Clark Pinnock, 73, an influential theologian whose spiritual pilgrimage led him from a fiery fundamentalism as a young professor to an openness that caused some to brand him a heretic, died August 15 of a heart attack. A longtime professor of systematic theology at McMaster Divinity College in Hamilton, Ontario, Pinnock had withdrawn from public life since announcing in March that he had Alzheimer's disease, but his death was unexpected.

Pinnock, the grandson of British Methodist missionaries to Nigeria who switched their affiliation to Baptist when their understanding of baptism changed, grew up in a fairly liberal congregation, Park Road Baptist Church in Toronto. But as a youngster he wasn't particularly interested in church. Through influences including Youth for Christ and evangelical theologian Francis Schaeffer, he began his theological career in the context of "post-World War II fundamentalism."

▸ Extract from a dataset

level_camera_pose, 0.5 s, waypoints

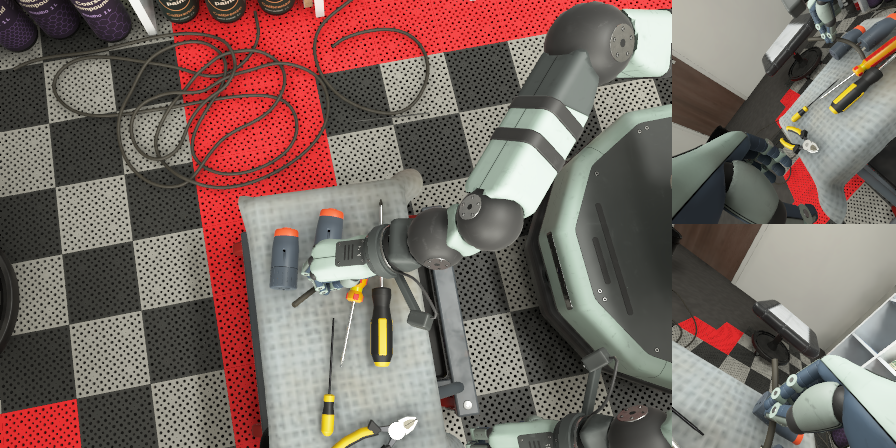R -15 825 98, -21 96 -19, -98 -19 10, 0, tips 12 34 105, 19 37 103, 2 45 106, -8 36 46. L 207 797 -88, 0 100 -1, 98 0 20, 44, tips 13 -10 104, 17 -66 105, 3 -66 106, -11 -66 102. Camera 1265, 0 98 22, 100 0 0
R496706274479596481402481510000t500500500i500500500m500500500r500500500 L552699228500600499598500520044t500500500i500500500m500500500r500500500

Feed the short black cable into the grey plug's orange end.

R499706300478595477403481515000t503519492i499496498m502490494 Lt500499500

Teaching at New Orleans Baptist Theological Seminary from 1965 until 1969, Pinnock became an influential figure in the Southern Baptist Convention's battles over biblical inerrancy. Among his students were Paige Patterson, Adrian Rogers and Jerry Vines, all key leaders in what became known alternately as the "conservative resurgence" or the "fundamentalist takeover" of the U.S.'s second-largest faith group.